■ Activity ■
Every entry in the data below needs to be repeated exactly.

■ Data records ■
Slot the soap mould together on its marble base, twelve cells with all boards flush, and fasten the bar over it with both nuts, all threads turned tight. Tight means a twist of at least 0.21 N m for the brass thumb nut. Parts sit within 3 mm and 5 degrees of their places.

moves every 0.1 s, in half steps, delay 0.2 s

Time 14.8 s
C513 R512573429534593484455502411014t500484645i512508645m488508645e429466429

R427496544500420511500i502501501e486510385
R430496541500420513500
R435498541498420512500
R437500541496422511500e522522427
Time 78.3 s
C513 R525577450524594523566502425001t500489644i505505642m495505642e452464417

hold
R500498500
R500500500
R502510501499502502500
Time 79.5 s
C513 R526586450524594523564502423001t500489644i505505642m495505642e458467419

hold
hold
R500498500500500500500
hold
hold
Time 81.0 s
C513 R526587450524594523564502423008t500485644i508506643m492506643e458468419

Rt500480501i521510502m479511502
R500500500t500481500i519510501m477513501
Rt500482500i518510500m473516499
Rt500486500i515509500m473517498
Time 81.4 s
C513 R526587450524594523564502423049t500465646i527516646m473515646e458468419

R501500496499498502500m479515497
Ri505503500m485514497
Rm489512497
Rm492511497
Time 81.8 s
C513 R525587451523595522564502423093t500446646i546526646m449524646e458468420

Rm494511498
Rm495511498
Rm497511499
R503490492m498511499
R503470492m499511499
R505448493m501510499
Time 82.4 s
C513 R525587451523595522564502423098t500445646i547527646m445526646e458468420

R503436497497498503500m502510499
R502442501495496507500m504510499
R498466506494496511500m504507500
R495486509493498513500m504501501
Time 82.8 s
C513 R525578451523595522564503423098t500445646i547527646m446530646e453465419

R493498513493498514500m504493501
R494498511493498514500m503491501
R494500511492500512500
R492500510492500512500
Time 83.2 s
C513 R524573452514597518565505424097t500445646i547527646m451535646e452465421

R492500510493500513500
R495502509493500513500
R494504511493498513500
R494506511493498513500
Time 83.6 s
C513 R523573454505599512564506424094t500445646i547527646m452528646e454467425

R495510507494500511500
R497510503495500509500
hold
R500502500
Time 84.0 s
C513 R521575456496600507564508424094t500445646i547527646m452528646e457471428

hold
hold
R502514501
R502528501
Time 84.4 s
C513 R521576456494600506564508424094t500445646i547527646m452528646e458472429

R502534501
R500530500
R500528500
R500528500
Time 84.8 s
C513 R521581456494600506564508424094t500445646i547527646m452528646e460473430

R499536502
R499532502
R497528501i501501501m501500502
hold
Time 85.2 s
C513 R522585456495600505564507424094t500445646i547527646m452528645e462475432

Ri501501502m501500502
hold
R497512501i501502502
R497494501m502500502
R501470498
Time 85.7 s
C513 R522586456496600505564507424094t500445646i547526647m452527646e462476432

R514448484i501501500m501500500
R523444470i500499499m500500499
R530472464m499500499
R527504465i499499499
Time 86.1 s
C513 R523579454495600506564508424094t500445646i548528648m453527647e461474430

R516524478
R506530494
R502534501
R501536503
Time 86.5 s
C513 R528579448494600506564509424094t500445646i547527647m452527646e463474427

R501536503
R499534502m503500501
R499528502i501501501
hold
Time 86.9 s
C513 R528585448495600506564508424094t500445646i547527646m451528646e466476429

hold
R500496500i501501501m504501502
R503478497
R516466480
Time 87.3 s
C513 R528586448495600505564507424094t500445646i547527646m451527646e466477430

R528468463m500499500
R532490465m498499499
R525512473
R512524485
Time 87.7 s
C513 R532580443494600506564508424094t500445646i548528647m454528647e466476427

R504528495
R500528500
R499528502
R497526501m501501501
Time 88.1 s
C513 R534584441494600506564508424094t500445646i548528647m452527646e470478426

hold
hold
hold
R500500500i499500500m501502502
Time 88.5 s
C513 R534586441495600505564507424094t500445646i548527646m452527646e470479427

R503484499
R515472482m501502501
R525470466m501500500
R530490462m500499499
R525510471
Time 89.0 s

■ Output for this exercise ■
Slot the soap mould together on its marble base, twelve cells with all boards flush, and fasten the bar over it with both nuts, all threads turned tight. Tight means a twist of at least 0.21 N m for the brass thumb nut. Parts sit within 3 mm and 5 degrees of their places.

moves every 0.1 s, in half steps, delay 0.2 s

Time 14.8 s
C513 R512573429534593484455502411014t500484645i512508645m488508645e429466429

R427496544500420511500i502501501e486510385
R430496541500420513500
R435498541498420512500
R437500541496422511500e522522427
Time 78.3 s
C513 R525577450524594523566502425001t500489644i505505642m495505642e452464417

hold
R500498500
R500500500
R502510501499502502500
Time 79.5 s
C513 R526586450524594523564502423001t500489644i505505642m495505642e458467419

hold
hold
R500498500500500500500
hold
hold
Time 81.0 s
C513 R526587450524594523564502423008t500485644i508506643m492506643e458468419

Rt500480501i521510502m479511502
R500500500t500481500i519510501m477513501
Rt500482500i518510500m473516499
Rt500486500i515509500m473517498
Time 81.4 s
C513 R526587450524594523564502423049t500465646i527516646m473515646e458468419

R501500496499498502500m479515497
Ri505503500m485514497
Rm489512497
Rm492511497
Time 81.8 s
C513 R525587451523595522564502423093t500446646i546526646m449524646e458468420

Rm494511498
Rm495511498
Rm497511499
R503490492m498511499
R503470492m499511499
R505448493m501510499
Time 82.4 s
C513 R525587451523595522564502423098t500445646i547527646m445526646e458468420

R503436497497498503500m502510499
R502442501495496507500m504510499
R498466506494496511500m504507500
R495486509493498513500m504501501
Time 82.8 s
C513 R525578451523595522564503423098t500445646i547527646m446530646e453465419

R493498513493498514500m504493501
R494498511493498514500m503491501
R494500511492500512500
R492500510492500512500
Time 83.2 s
C513 R524573452514597518565505424097t500445646i547527646m451535646e452465421

R492500510493500513500
R495502509493500513500
R494504511493498513500
R494506511493498513500
Time 83.6 s
C513 R523573454505599512564506424094t500445646i547527646m452528646e454467425

R495510507494500511500
R497510503495500509500
hold
R500502500
Time 84.0 s
C513 R521575456496600507564508424094t500445646i547527646m452528646e457471428

hold
hold
R502514501
R502528501
Time 84.4 s
C513 R521576456494600506564508424094t500445646i547527646m452528646e458472429

R502534501
R500530500
R500528500
R500528500
Time 84.8 s
C513 R521581456494600506564508424094t500445646i547527646m452528646e460473430

R499536502
R499532502
R497528501i501501501m501500502
hold
Time 85.2 s
C513 R522585456495600505564507424094t500445646i547527646m452528645e462475432

Ri501501502m501500502
hold
R497512501i501502502
R497494501m502500502
R501470498
Time 85.7 s
C513 R522586456496600505564507424094t500445646i547526647m452527646e462476432

R514448484i501501500m501500500
R523444470i500499499m500500499
R530472464m499500499
R527504465i499499499
Time 86.1 s
C513 R523579454495600506564508424094t500445646i548528648m453527647e461474430

R516524478
R506530494
R502534501
R501536503
Time 86.5 s
C513 R528579448494600506564509424094t500445646i547527647m452527646e463474427

R501536503
R499534502m503500501
R499528502i501501501
hold
Time 86.9 s
C513 R528585448495600506564508424094t500445646i547527646m451528646e466476429

hold
R500496500i501501501m504501502
R503478497
R516466480
Time 87.3 s
C513 R528586448495600505564507424094t500445646i547527646m451527646e466477430

R528468463m500499500
R532490465m498499499
R525512473
R512524485
Time 87.7 s
C513 R532580443494600506564508424094t500445646i548528647m454528647e466476427

R504528495
R500528500
R499528502
R497526501m501501501
Time 88.1 s
C513 R534584441494600506564508424094t500445646i548528647m452527646e470478426

hold
hold
hold
R500500500i499500500m501502502
Time 88.5 s
C513 R534586441495600505564507424094t500445646i548527646m452527646e470479427

R503484499
R515472482m501502501
R525470466m501500500
R530490462m500499499
R525510471
Time 89.0 s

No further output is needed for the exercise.